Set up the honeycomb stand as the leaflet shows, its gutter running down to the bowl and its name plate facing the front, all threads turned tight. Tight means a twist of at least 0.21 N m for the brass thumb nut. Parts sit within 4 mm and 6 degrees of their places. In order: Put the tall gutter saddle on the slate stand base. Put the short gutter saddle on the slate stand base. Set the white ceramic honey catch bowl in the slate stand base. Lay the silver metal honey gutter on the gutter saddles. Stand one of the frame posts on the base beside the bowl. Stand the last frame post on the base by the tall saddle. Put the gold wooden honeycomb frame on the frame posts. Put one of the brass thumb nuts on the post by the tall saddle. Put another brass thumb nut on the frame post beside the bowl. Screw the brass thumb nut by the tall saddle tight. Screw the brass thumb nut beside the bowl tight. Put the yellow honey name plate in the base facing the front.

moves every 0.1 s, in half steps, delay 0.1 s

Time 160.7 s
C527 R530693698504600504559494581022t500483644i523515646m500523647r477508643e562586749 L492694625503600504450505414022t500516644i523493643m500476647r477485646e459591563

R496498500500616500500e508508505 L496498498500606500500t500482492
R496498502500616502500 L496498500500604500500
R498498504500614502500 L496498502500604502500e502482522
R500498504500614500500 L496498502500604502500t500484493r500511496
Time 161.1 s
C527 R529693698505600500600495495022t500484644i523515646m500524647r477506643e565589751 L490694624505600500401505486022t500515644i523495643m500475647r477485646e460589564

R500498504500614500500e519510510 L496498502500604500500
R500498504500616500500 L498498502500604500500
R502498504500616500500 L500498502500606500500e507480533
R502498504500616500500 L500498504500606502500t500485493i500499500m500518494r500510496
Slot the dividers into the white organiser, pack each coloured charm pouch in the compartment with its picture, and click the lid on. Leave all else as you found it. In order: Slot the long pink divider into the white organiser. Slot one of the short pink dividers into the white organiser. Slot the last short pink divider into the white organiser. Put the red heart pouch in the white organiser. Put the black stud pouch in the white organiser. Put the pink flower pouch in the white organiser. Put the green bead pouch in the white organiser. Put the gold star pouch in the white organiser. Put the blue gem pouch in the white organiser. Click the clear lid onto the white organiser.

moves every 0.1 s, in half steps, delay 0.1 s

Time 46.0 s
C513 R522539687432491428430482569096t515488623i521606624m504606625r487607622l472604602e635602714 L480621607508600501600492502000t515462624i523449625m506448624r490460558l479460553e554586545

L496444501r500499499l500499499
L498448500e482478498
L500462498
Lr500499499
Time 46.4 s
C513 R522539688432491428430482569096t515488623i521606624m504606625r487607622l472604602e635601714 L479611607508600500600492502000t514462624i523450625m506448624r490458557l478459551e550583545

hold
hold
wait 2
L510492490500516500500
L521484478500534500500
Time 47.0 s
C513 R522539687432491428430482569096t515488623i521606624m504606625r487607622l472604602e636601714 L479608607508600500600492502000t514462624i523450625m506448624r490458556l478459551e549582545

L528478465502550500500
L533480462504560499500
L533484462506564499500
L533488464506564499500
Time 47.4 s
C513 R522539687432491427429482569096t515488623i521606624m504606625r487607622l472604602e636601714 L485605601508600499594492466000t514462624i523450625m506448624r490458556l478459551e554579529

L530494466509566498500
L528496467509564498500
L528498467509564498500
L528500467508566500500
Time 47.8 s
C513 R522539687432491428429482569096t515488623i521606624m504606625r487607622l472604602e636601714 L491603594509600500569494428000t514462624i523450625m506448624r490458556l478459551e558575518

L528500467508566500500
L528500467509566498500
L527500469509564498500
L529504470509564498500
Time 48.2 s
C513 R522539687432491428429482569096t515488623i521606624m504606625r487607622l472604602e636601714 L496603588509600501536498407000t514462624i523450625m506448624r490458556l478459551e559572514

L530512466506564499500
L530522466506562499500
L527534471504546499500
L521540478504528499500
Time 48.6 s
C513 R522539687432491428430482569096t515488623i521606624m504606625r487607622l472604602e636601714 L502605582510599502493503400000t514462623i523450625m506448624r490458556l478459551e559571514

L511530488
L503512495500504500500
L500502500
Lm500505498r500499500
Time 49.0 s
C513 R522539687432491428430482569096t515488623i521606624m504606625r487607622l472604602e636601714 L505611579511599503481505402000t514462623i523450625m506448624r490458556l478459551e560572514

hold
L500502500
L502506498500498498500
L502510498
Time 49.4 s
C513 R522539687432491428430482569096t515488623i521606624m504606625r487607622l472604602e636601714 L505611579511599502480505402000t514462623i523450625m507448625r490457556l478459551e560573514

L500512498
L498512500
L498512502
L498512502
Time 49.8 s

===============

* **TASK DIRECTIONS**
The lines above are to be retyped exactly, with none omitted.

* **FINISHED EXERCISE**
Set up the honeycomb stand as the leaflet shows, its gutter running down to the bowl and its name plate facing the front, all threads turned tight. Tight means a twist of at least 0.21 N m for the brass thumb nut. Parts sit within 4 mm and 6 degrees of their places. In order: Put the tall gutter saddle on the slate stand base. Put the short gutter saddle on the slate stand base. Set the white ceramic honey catch bowl in the slate stand base. Lay the silver metal honey gutter on the gutter saddles. Stand one of the frame posts on the base beside the bowl. Stand the last frame post on the base by the tall saddle. Put the gold wooden honeycomb frame on the frame posts. Put one of the brass thumb nuts on the post by the tall saddle. Put another brass thumb nut on the frame post beside the bowl. Screw the brass thumb nut by the tall saddle tight. Screw the brass thumb nut beside the bowl tight. Put the yellow honey name plate in the base facing the front.

moves every 0.1 s, in half steps, delay 0.1 s

Time 160.7 s
C527 R530693698504600504559494581022t500483644i523515646m500523647r477508643e562586749 L492694625503600504450505414022t500516644i523493643m500476647r477485646e459591563

R496498500500616500500e508508505 L496498498500606500500t500482492
R496498502500616502500 L496498500500604500500
R498498504500614502500 L496498502500604502500e502482522
R500498504500614500500 L496498502500604502500t500484493r500511496
Time 161.1 s
C527 R529693698505600500600495495022t500484644i523515646m500524647r477506643e565589751 L490694624505600500401505486022t500515644i523495643m500475647r477485646e460589564

R500498504500614500500e519510510 L496498502500604500500
R500498504500616500500 L498498502500604500500
R502498504500616500500 L500498502500606500500e507480533
R502498504500616500500 L500498504500606502500t500485493i500499500m500518494r500510496
Slot the dividers into the white organiser, pack each coloured charm pouch in the compartment with its picture, and click the lid on. Leave all else as you found it. In order: Slot the long pink divider into the white organiser. Slot one of the short pink dividers into the white organiser. Slot the last short pink divider into the white organiser. Put the red heart pouch in the white organiser. Put the black stud pouch in the white organiser. Put the pink flower pouch in the white organiser. Put the green bead pouch in the white organiser. Put the gold star pouch in the white organiser. Put the blue gem pouch in the white organiser. Click the clear lid onto the white organiser.

moves every 0.1 s, in half steps, delay 0.1 s

Time 46.0 s
C513 R522539687432491428430482569096t515488623i521606624m504606625r487607622l472604602e635602714 L480621607508600501600492502000t515462624i523449625m506448624r490460558l479460553e554586545

L496444501r500499499l500499499
L498448500e482478498
L500462498
Lr500499499
Time 46.4 s
C513 R522539688432491428430482569096t515488623i521606624m504606625r487607622l472604602e635601714 L479611607508600500600492502000t514462624i523450625m506448624r490458557l478459551e550583545

hold
hold
wait 2
L510492490500516500500
L521484478500534500500
Time 47.0 s
C513 R522539687432491428430482569096t515488623i521606624m504606625r487607622l472604602e636601714 L479608607508600500600492502000t514462624i523450625m506448624r490458556l478459551e549582545

L528478465502550500500
L533480462504560499500
L533484462506564499500
L533488464506564499500
Time 47.4 s
C513 R522539687432491427429482569096t515488623i521606624m504606625r487607622l472604602e636601714 L485605601508600499594492466000t514462624i523450625m506448624r490458556l478459551e554579529

L530494466509566498500
L528496467509564498500
L528498467509564498500
L528500467508566500500
Time 47.8 s
C513 R522539687432491428429482569096t515488623i521606624m504606625r487607622l472604602e636601714 L491603594509600500569494428000t514462624i523450625m506448624r490458556l478459551e558575518

L528500467508566500500
L528500467509566498500
L527500469509564498500
L529504470509564498500
Time 48.2 s
C513 R522539687432491428429482569096t515488623i521606624m504606625r487607622l472604602e636601714 L496603588509600501536498407000t514462624i523450625m506448624r490458556l478459551e559572514

L530512466506564499500
L530522466506562499500
L527534471504546499500
L521540478504528499500
Time 48.6 s
C513 R522539687432491428430482569096t515488623i521606624m504606625r487607622l472604602e636601714 L502605582510599502493503400000t514462623i523450625m506448624r490458556l478459551e559571514

L511530488
L503512495500504500500
L500502500
Lm500505498r500499500
Time 49.0 s
C513 R522539687432491428430482569096t515488623i521606624m504606625r487607622l472604602e636601714 L505611579511599503481505402000t514462623i523450625m506448624r490458556l478459551e560572514

hold
L500502500
L502506498500498498500
L502510498
Time 49.4 s
C513 R522539687432491428430482569096t515488623i521606624m504606625r487607622l472604602e636601714 L505611579511599502480505402000t514462623i523450625m507448625r490457556l478459551e560573514

L500512498
L498512500
L498512502
L498512502
Time 49.8 s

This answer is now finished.